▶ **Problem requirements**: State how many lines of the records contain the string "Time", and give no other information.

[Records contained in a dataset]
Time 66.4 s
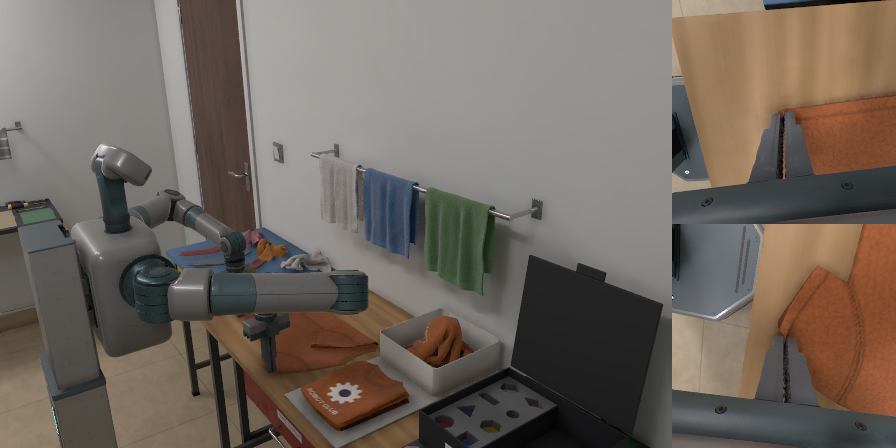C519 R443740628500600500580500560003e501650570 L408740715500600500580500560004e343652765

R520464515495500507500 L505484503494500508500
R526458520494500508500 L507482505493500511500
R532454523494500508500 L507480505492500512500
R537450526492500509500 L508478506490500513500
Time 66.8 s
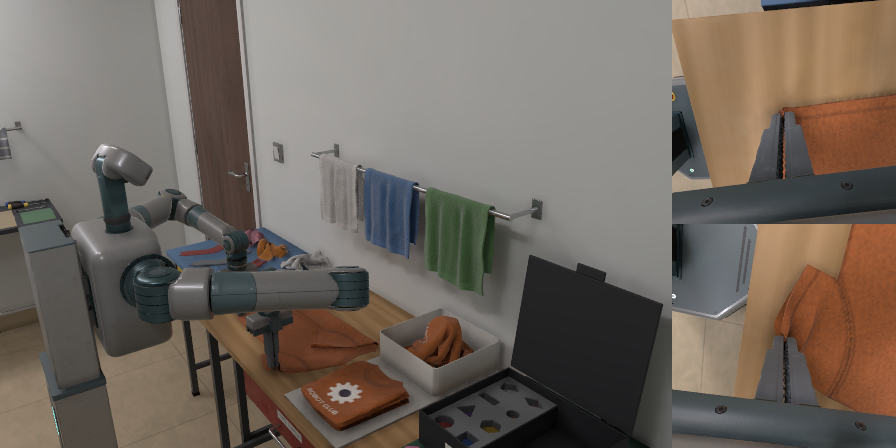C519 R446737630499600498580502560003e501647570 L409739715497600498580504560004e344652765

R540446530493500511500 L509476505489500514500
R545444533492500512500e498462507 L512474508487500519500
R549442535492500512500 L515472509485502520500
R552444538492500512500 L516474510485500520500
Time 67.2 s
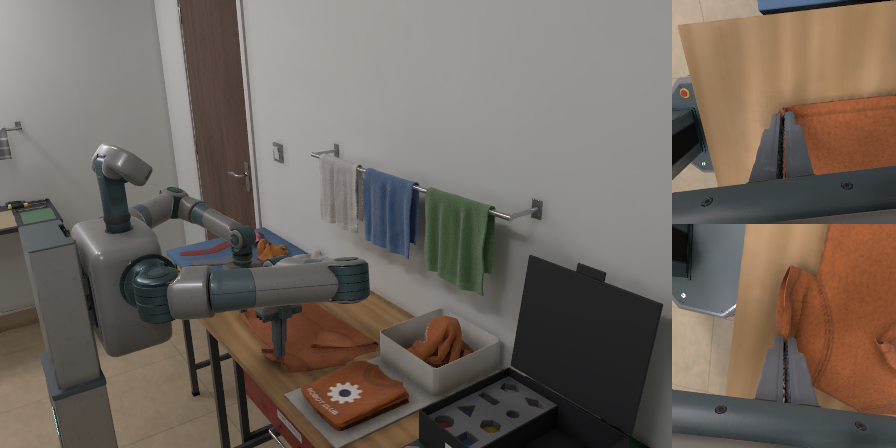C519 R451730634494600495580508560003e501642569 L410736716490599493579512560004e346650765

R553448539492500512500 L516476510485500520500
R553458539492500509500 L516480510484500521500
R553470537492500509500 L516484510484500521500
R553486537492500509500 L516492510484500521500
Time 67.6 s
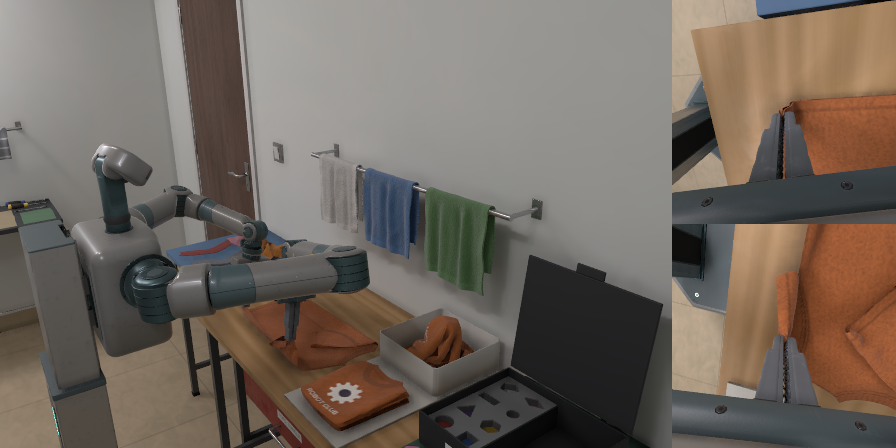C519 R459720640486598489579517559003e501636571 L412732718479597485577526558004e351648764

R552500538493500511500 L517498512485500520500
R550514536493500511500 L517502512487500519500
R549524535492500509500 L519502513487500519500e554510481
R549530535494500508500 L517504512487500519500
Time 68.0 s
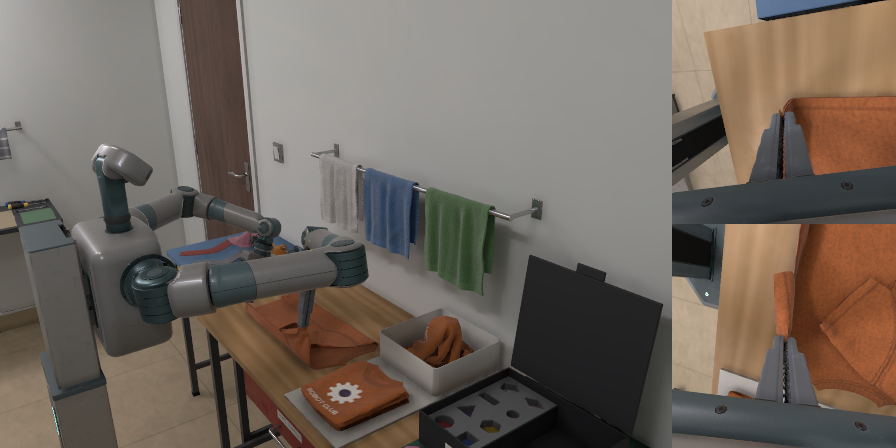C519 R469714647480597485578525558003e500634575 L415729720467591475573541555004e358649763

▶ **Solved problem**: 5